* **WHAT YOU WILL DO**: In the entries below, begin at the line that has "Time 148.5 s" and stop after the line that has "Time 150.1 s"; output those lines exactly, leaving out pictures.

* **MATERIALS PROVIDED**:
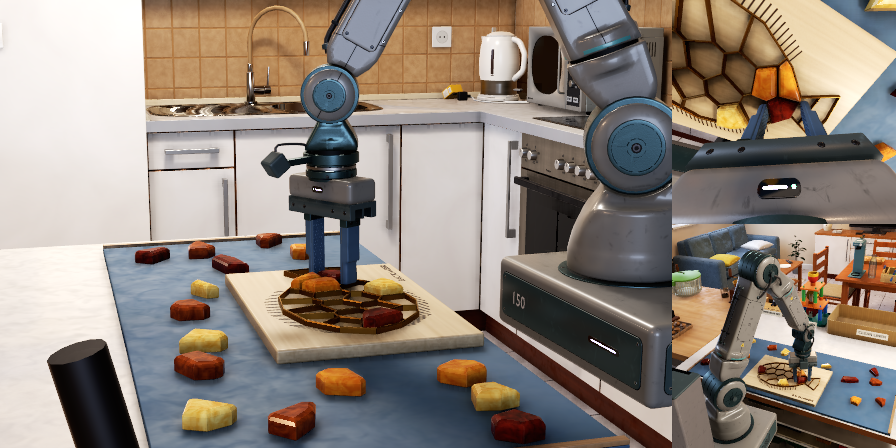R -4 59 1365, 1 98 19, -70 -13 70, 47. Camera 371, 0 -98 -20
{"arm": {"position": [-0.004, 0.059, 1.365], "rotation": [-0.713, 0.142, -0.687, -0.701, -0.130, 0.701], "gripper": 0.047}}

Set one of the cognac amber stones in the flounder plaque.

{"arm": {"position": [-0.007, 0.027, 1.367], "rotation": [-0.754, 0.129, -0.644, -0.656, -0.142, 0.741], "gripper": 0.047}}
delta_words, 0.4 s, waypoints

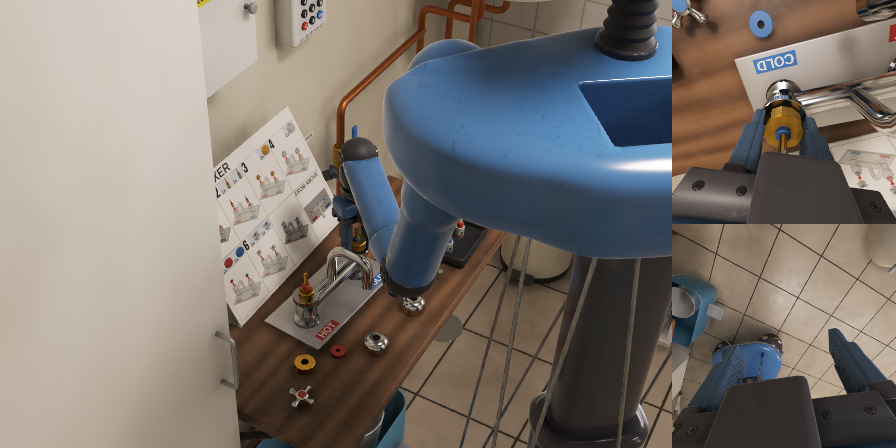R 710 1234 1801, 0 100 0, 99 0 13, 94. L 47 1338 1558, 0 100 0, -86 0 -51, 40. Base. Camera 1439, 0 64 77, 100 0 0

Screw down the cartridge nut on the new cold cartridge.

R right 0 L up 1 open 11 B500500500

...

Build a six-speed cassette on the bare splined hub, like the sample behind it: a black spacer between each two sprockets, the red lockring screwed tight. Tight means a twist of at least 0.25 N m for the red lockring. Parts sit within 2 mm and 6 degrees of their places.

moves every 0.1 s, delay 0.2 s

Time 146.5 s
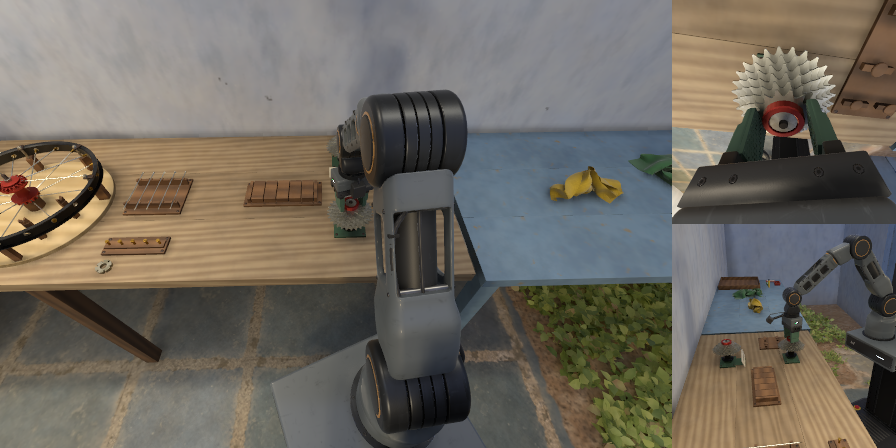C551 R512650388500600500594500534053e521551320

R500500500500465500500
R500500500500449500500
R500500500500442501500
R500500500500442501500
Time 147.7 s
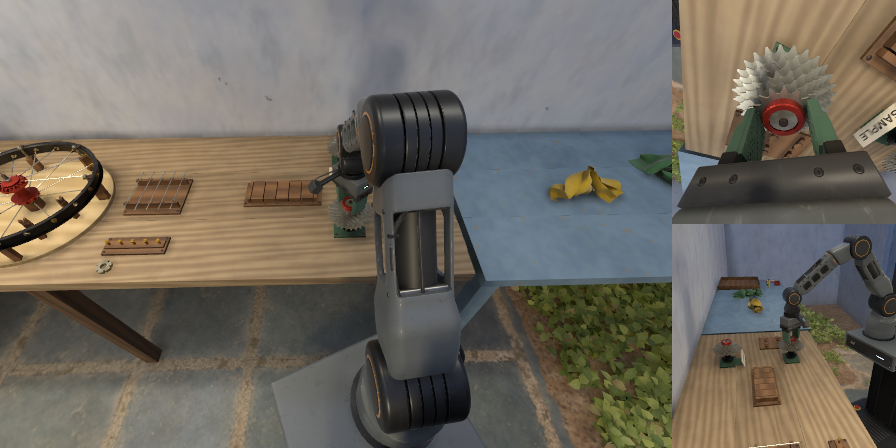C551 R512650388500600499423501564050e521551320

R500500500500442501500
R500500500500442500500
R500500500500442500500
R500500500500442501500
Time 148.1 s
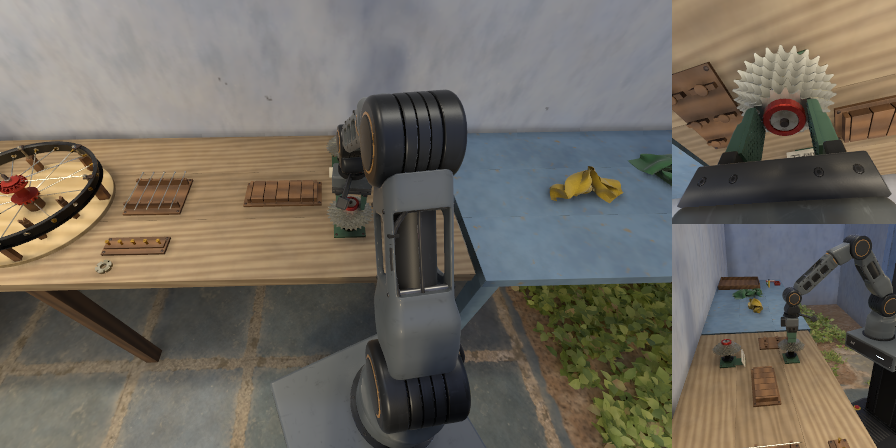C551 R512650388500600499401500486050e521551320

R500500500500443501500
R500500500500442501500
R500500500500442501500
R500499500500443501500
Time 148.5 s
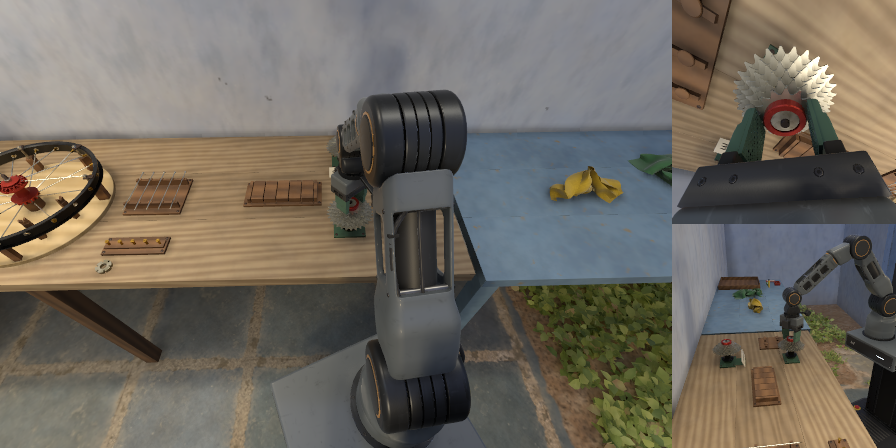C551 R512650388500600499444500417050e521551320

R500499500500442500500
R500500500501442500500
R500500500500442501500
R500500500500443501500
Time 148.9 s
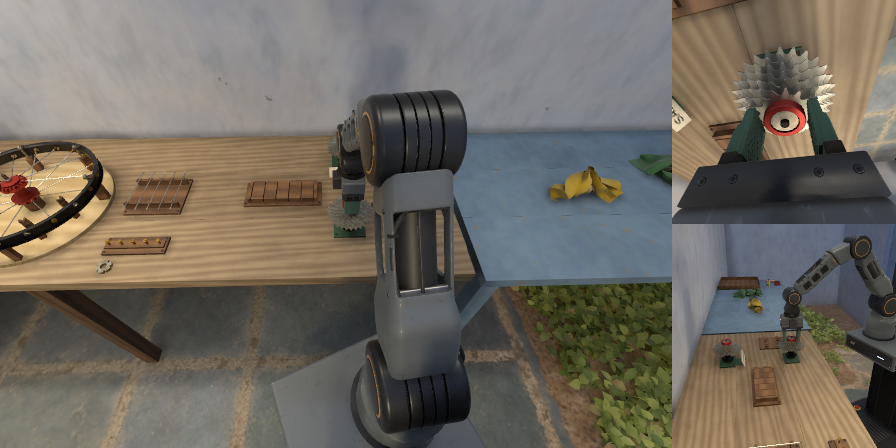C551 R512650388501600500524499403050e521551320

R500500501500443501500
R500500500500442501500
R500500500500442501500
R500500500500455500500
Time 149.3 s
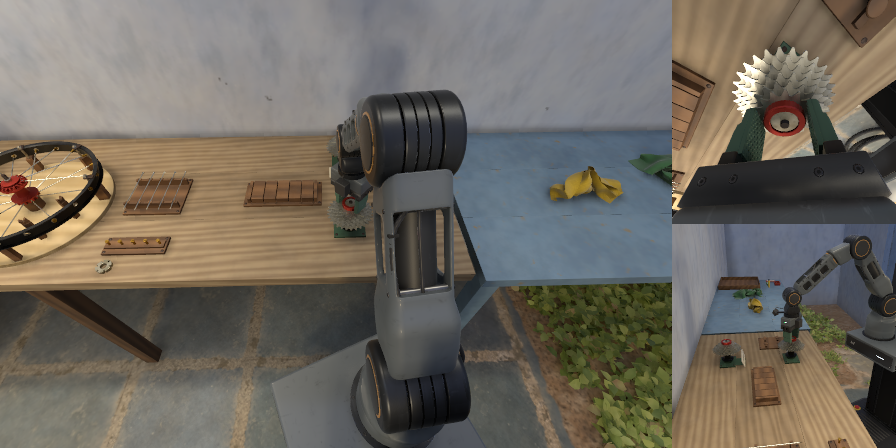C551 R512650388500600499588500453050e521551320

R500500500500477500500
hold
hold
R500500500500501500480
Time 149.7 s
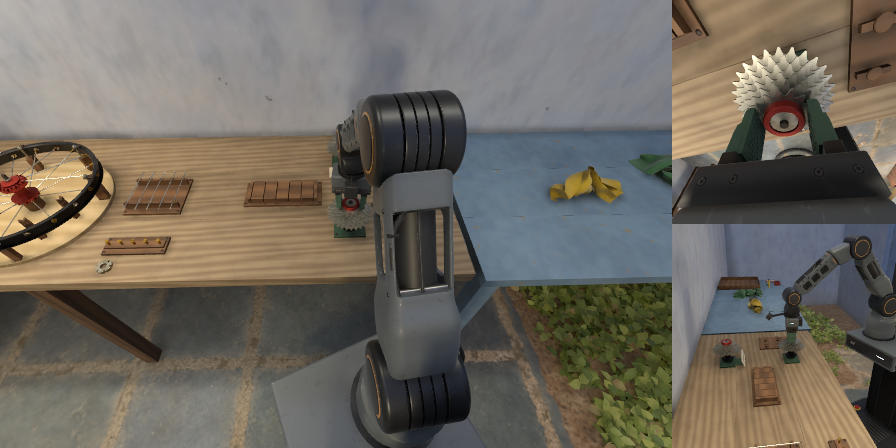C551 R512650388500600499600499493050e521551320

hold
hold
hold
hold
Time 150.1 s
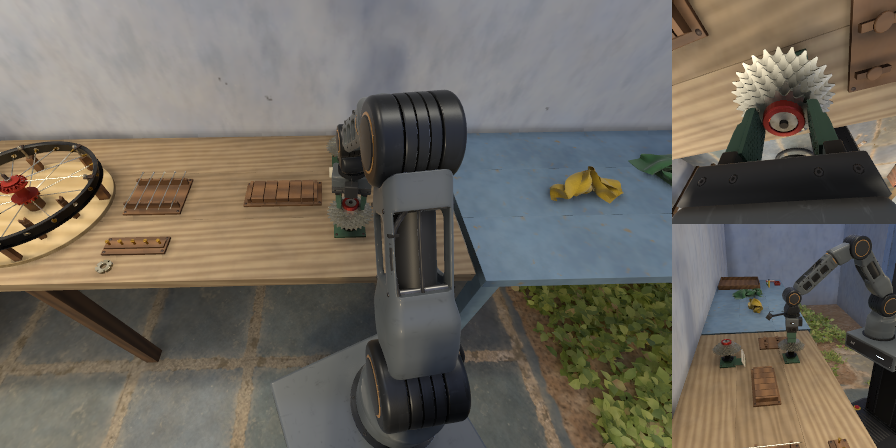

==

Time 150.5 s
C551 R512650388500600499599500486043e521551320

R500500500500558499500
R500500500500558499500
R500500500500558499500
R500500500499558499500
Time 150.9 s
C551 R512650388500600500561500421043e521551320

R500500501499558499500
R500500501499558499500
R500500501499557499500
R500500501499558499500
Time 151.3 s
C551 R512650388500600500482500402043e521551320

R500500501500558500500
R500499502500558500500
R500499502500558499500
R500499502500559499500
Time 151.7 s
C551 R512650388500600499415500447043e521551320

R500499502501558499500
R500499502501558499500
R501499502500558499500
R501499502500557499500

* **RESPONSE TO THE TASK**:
Time 148.5 s
C551 R512650388500600499444500417050e521551320

R500499500500442500500
R500500500501442500500
R500500500500442501500
R500500500500443501500
Time 148.9 s
C551 R512650388501600500524499403050e521551320

R500500501500443501500
R500500500500442501500
R500500500500442501500
R500500500500455500500
Time 149.3 s
C551 R512650388500600499588500453050e521551320

R500500500500477500500
hold
hold
R500500500500501500480
Time 149.7 s
C551 R512650388500600499600499493050e521551320

hold
hold
hold
hold
Time 150.1 s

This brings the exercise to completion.